Then, just as the young man was beginning to feel a little embarrassed at the quick patter of questions, wondering if he would be able to be as adequate as hitherto, remembering guiltily where he had met the King the night before, the Queen ceased to speak of her husband.
She began to ask him of Dr. Rowland Taylor and his end.
He told her some of the details as quietly as he could, trying to soften the horror which even now overwhelmed him in memory. At one question he hesitated for a moment, mistaking its intent, and the Queen touched him smartly on the arm.
"No, no," she said, "I don't want to hear of the runagate's torment. He suffered rightly, and doubtless his sufferings were great. But tell me not of them. They are not meet for our ears. Tell me of what he said, and if grace came to him at last."
He was forced to tell her, as he knew others would tell her afterwards, of the sturdy denial of the martyr till the very end.

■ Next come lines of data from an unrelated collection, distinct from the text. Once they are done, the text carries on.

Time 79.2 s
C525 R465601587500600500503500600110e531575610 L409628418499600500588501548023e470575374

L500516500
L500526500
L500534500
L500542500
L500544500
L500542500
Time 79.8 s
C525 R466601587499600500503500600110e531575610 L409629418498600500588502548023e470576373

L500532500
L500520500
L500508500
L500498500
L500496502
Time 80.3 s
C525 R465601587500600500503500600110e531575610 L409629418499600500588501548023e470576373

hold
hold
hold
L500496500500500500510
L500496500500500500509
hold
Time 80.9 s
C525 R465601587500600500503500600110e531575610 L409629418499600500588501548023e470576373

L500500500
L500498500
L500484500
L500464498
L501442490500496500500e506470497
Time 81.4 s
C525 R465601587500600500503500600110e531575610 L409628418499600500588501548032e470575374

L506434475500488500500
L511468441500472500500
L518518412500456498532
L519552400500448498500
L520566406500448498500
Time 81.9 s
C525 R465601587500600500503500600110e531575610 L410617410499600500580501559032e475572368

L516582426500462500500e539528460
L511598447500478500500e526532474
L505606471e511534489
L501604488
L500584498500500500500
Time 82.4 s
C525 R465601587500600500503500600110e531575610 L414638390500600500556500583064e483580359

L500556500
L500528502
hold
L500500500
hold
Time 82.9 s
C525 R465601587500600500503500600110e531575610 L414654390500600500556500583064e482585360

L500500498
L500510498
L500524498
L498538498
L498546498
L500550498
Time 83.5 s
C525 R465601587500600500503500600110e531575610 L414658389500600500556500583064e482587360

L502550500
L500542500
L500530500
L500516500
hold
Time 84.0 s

And as he did so, he saw the face, which had been alight with tenderness and anxiety when the King's name was mentioned, gravely judicial and a little disgusted when the actual sufferings of the Archdeacon were touched upon, now become hard and cruel, aflame with bigotry.
"They shall go," the Queen said, rather to herself than to him. "They shall be rooted out; they shall die the death, and so may God's most Holy Church be maintained."
At that, with another and astonishing change of mood, she looked at the young man, looked him up and down, saw his long boots powdered with dust, his dress in disorder, him travel-stained and weary.
"You have done well," she said, with a very kindly and eminently human smile. "I would that all the younger gentlemen of our old houses were like you, Mr. Commendone. His Highness trusts you and likes you. I myself have reason to think well of you. You are tired by your long ride. Get you to your lodging, and if so you wish it, you shall do as you please to-night, for when His Highness returns I will see that he hath no need of you. And take this from your Queen."
In her hand the Queen carried a little volume, bound in Nile-green skin, powdered with gold heraldic roses. It was the Tristia et Epistolae ex Ponto of Ovid, which she had been reading. Johnnie sank upon one knee and took the book from the ivory-white and wrinkled hand.